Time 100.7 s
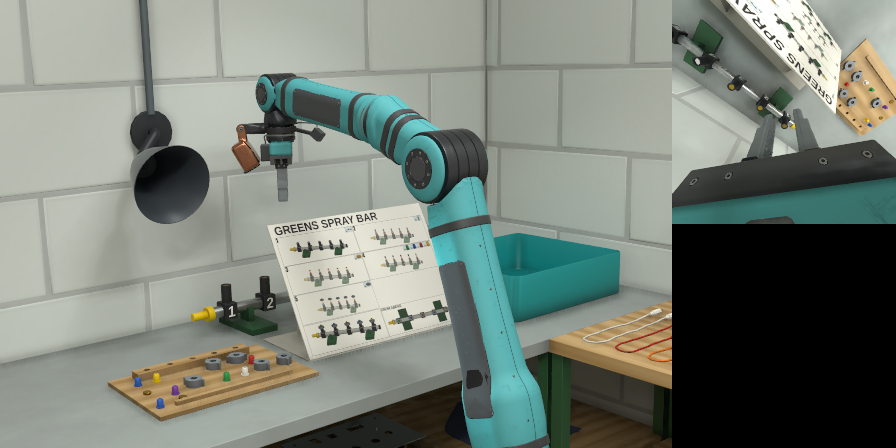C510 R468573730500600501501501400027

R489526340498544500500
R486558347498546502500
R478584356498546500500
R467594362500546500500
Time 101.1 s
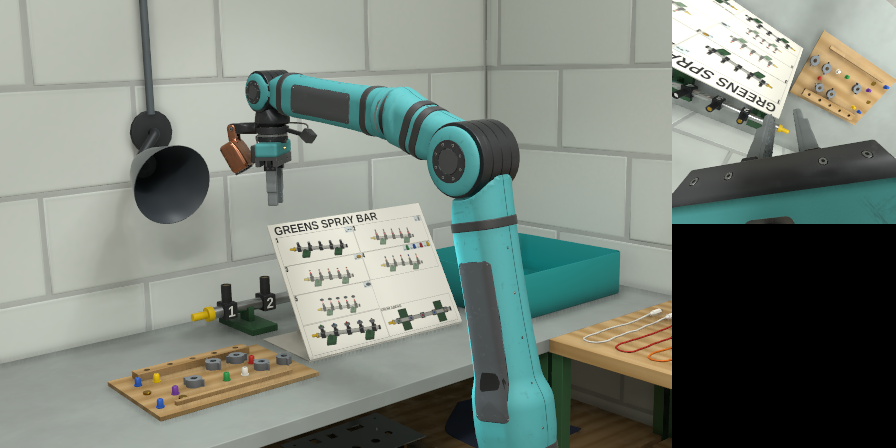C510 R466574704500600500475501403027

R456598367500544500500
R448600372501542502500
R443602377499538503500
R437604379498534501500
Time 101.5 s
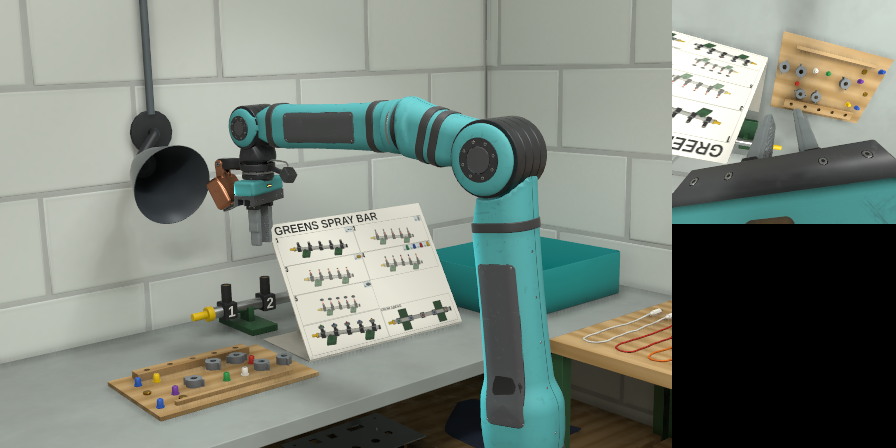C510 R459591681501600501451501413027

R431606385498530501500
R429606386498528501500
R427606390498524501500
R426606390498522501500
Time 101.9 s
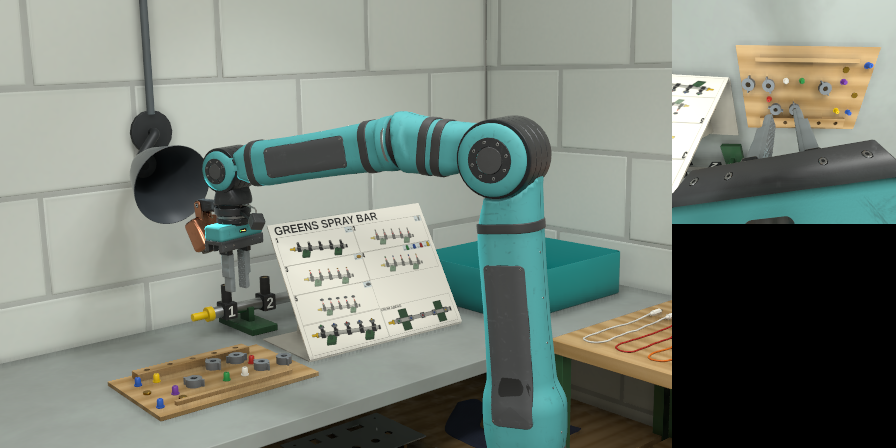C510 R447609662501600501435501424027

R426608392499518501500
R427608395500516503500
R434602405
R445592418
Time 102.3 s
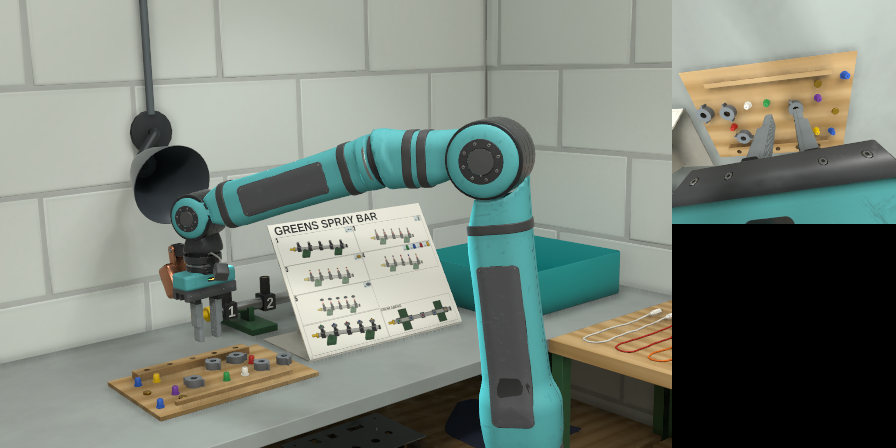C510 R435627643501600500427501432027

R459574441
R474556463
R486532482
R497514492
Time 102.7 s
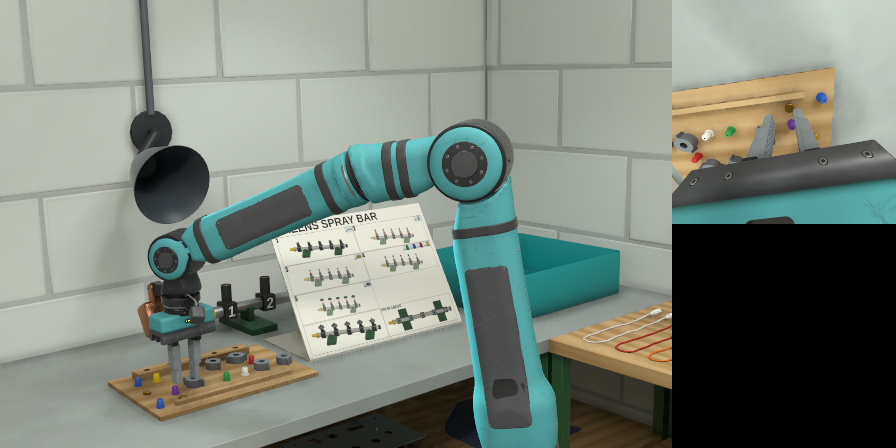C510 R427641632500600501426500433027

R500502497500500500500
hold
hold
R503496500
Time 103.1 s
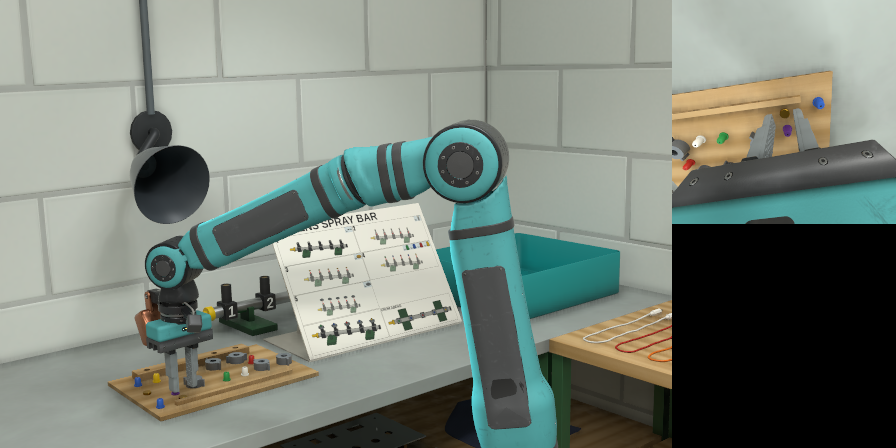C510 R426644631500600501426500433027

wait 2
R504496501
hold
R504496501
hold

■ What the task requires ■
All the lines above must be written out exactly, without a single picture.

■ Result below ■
Time 100.7 s
C510 R468573730500600501501501400027

R489526340498544500500
R486558347498546502500
R478584356498546500500
R467594362500546500500
Time 101.1 s
C510 R466574704500600500475501403027

R456598367500544500500
R448600372501542502500
R443602377499538503500
R437604379498534501500
Time 101.5 s
C510 R459591681501600501451501413027

R431606385498530501500
R429606386498528501500
R427606390498524501500
R426606390498522501500
Time 101.9 s
C510 R447609662501600501435501424027

R426608392499518501500
R427608395500516503500
R434602405
R445592418
Time 102.3 s
C510 R435627643501600500427501432027

R459574441
R474556463
R486532482
R497514492
Time 102.7 s
C510 R427641632500600501426500433027

R500502497500500500500
hold
hold
R503496500
Time 103.1 s
C510 R426644631500600501426500433027

wait 2
R504496501
hold
R504496501
hold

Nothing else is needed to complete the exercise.